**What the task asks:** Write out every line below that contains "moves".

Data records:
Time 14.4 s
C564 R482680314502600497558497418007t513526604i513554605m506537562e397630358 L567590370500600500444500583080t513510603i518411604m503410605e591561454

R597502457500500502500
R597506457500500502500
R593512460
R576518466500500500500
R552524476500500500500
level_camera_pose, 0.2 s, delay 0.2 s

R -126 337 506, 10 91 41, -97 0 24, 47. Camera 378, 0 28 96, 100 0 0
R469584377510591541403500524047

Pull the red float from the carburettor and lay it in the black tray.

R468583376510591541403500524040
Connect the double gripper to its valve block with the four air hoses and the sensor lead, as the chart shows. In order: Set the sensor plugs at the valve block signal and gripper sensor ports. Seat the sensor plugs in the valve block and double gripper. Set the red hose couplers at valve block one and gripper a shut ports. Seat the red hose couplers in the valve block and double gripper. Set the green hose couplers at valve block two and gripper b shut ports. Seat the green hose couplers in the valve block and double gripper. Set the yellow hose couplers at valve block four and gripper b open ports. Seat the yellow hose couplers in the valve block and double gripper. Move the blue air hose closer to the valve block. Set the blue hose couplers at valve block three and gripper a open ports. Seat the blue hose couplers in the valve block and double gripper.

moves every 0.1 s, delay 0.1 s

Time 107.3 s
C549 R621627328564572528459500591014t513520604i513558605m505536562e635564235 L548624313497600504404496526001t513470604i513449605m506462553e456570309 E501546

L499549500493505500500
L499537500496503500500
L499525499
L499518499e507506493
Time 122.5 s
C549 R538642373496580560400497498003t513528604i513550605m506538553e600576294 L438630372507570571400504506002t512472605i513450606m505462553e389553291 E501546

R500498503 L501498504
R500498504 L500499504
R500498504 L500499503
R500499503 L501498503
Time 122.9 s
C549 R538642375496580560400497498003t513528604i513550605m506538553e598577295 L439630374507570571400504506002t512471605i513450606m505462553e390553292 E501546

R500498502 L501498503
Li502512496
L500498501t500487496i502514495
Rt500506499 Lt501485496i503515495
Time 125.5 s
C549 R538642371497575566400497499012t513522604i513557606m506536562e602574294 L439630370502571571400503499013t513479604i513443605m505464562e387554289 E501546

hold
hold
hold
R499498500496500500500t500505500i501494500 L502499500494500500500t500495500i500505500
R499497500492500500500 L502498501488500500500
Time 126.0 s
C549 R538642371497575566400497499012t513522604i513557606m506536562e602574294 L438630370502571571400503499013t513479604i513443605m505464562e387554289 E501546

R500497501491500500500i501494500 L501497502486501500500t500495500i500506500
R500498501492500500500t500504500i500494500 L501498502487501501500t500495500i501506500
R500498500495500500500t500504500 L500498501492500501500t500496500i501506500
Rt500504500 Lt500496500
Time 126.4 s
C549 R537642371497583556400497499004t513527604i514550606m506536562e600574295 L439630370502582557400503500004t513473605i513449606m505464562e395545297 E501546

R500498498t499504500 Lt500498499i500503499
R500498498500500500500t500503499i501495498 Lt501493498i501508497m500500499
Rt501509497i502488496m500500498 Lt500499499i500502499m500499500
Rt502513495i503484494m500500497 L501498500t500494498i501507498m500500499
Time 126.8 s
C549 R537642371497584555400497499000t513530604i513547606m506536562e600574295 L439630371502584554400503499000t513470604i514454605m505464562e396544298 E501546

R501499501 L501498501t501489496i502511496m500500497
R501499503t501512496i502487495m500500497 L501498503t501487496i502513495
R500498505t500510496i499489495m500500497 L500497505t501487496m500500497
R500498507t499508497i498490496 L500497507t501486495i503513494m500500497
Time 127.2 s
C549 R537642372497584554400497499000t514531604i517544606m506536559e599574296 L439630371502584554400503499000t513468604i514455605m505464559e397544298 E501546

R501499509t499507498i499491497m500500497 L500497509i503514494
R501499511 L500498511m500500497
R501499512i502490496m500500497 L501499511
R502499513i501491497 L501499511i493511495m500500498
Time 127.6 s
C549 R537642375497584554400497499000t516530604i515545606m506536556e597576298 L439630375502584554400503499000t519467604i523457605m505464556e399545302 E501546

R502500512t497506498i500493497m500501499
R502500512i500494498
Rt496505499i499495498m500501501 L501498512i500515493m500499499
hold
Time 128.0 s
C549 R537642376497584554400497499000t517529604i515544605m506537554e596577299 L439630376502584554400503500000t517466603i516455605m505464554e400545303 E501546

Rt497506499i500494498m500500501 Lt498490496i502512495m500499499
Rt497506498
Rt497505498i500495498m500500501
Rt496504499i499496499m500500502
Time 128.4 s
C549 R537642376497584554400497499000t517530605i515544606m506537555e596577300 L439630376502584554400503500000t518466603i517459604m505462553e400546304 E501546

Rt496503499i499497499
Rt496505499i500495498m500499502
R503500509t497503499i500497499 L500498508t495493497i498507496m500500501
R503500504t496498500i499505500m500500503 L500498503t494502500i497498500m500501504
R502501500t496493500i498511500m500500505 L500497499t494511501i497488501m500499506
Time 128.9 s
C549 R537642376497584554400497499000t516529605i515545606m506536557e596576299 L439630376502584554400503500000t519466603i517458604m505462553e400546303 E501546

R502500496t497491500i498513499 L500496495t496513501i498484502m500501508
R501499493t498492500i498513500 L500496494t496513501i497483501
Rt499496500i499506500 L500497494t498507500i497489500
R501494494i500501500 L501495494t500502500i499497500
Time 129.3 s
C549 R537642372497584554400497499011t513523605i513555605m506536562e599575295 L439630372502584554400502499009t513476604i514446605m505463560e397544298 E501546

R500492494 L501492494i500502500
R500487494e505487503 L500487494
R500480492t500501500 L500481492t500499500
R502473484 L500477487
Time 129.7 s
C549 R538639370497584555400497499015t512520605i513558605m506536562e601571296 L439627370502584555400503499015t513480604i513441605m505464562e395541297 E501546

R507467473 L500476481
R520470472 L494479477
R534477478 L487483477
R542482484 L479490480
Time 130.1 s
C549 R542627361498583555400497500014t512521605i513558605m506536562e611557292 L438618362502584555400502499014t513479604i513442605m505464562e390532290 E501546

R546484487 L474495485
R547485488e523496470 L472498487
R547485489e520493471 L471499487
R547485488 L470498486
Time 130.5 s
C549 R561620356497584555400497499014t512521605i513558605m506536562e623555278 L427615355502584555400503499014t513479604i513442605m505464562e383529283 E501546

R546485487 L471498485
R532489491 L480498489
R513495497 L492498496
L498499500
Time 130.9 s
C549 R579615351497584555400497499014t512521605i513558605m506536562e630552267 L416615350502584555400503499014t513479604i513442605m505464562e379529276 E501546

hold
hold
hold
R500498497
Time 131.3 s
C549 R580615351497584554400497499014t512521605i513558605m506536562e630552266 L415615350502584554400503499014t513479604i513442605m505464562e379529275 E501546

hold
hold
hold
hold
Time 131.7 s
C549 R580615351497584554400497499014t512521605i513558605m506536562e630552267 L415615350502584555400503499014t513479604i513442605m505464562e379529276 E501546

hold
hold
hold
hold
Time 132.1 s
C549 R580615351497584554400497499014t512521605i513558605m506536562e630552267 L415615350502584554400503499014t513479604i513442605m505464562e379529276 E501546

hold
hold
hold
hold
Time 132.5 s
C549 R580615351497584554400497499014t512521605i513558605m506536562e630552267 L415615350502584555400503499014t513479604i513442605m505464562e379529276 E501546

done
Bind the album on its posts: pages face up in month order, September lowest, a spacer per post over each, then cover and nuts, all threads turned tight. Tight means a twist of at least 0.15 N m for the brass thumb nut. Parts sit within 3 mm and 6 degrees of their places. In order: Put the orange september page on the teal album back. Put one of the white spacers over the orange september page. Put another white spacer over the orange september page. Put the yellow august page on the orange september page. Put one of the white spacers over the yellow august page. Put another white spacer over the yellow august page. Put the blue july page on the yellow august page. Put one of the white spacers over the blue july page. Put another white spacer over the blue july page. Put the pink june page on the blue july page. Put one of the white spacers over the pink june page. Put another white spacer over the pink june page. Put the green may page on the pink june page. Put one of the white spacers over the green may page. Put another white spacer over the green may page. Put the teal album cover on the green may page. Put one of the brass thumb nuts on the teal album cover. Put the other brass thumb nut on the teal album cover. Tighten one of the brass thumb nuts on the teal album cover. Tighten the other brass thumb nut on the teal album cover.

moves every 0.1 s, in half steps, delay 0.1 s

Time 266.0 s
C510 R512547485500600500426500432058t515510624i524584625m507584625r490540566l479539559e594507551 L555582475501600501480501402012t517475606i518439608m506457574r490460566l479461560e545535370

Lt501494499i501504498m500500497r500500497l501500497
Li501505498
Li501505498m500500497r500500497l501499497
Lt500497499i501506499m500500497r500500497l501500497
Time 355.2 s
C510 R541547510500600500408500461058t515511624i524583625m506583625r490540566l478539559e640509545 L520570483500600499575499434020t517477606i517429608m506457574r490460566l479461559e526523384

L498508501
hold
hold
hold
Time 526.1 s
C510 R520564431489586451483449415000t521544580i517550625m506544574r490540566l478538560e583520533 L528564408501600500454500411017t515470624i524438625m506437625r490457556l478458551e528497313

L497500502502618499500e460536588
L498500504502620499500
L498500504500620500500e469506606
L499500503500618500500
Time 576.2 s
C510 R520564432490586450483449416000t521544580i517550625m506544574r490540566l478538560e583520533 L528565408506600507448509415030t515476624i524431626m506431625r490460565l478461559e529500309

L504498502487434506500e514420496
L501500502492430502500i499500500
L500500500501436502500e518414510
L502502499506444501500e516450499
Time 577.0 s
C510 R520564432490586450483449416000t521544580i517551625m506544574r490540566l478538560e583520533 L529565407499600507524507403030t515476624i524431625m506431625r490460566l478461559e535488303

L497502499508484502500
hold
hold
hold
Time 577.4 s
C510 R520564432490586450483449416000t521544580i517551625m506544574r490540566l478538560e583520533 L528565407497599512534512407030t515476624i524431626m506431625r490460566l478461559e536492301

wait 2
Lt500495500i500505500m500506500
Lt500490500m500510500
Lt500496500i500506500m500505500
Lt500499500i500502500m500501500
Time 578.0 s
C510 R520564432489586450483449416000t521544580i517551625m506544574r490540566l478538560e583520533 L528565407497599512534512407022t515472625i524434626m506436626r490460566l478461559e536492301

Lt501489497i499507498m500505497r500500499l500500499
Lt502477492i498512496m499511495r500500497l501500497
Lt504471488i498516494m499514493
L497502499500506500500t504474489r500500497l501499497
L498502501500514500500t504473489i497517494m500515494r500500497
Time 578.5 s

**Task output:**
moves every 0.1 s, delay 0.1 s
moves every 0.1 s, in half steps, delay 0.1 s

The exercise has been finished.